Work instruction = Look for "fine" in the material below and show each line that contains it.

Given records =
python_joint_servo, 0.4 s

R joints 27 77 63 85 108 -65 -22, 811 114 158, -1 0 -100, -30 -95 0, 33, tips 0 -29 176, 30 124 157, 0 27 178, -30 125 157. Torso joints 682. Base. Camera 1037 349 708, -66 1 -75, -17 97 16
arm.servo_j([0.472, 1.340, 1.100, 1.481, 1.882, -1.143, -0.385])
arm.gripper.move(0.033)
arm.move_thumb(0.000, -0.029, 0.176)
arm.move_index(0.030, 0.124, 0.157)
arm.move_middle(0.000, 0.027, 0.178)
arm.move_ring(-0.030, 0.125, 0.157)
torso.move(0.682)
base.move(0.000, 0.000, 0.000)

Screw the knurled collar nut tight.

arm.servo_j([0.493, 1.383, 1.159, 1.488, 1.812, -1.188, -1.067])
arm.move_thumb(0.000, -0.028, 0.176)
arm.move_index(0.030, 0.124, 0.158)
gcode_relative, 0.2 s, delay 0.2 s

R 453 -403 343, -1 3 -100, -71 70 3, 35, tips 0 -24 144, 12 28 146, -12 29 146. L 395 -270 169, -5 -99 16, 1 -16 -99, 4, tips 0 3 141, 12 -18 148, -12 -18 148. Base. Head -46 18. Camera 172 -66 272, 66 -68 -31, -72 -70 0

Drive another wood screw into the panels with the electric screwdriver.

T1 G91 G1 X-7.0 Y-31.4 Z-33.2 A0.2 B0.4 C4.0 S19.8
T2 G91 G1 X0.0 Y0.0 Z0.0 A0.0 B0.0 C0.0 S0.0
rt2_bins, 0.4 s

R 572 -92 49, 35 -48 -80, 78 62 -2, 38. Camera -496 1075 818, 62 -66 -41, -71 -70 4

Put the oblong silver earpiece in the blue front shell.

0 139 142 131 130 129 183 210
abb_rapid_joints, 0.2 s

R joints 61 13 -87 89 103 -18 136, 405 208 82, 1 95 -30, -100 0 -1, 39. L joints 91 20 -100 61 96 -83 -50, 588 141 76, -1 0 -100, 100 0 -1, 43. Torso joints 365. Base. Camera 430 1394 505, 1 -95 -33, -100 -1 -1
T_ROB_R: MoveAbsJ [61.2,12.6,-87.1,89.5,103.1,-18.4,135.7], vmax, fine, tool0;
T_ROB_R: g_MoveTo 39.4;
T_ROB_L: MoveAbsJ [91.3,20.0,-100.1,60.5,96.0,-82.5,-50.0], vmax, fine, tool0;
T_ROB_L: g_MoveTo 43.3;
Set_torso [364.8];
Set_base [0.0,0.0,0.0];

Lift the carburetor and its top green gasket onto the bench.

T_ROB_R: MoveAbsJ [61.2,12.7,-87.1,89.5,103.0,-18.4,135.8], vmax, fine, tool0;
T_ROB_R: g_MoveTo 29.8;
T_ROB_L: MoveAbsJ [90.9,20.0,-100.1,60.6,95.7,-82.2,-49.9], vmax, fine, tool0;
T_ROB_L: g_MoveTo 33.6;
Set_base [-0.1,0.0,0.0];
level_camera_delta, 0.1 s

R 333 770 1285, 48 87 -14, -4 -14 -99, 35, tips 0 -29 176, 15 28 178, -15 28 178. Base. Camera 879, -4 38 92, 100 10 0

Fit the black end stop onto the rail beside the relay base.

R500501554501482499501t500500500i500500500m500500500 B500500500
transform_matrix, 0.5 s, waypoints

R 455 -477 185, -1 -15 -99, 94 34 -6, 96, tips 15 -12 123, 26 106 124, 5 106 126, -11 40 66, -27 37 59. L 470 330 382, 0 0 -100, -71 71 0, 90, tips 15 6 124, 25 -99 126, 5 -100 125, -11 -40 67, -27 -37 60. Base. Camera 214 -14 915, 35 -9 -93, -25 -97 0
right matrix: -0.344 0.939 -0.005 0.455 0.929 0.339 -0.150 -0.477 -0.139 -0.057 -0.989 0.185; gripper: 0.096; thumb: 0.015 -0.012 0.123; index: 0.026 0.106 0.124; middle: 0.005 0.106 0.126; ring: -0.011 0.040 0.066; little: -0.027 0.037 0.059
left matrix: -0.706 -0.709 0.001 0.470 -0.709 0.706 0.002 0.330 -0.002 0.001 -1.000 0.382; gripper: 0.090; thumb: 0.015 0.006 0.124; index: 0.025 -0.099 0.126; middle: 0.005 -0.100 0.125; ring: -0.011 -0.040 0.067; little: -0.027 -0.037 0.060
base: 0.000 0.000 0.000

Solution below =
T_ROB_R: MoveAbsJ [61.2,12.6,-87.1,89.5,103.1,-18.4,135.7], vmax, fine, tool0;
T_ROB_L: MoveAbsJ [91.3,20.0,-100.1,60.5,96.0,-82.5,-50.0], vmax, fine, tool0;
T_ROB_R: MoveAbsJ [61.2,12.7,-87.1,89.5,103.0,-18.4,135.8], vmax, fine, tool0;
T_ROB_L: MoveAbsJ [90.9,20.0,-100.1,60.6,95.7,-82.2,-49.9], vmax, fine, tool0;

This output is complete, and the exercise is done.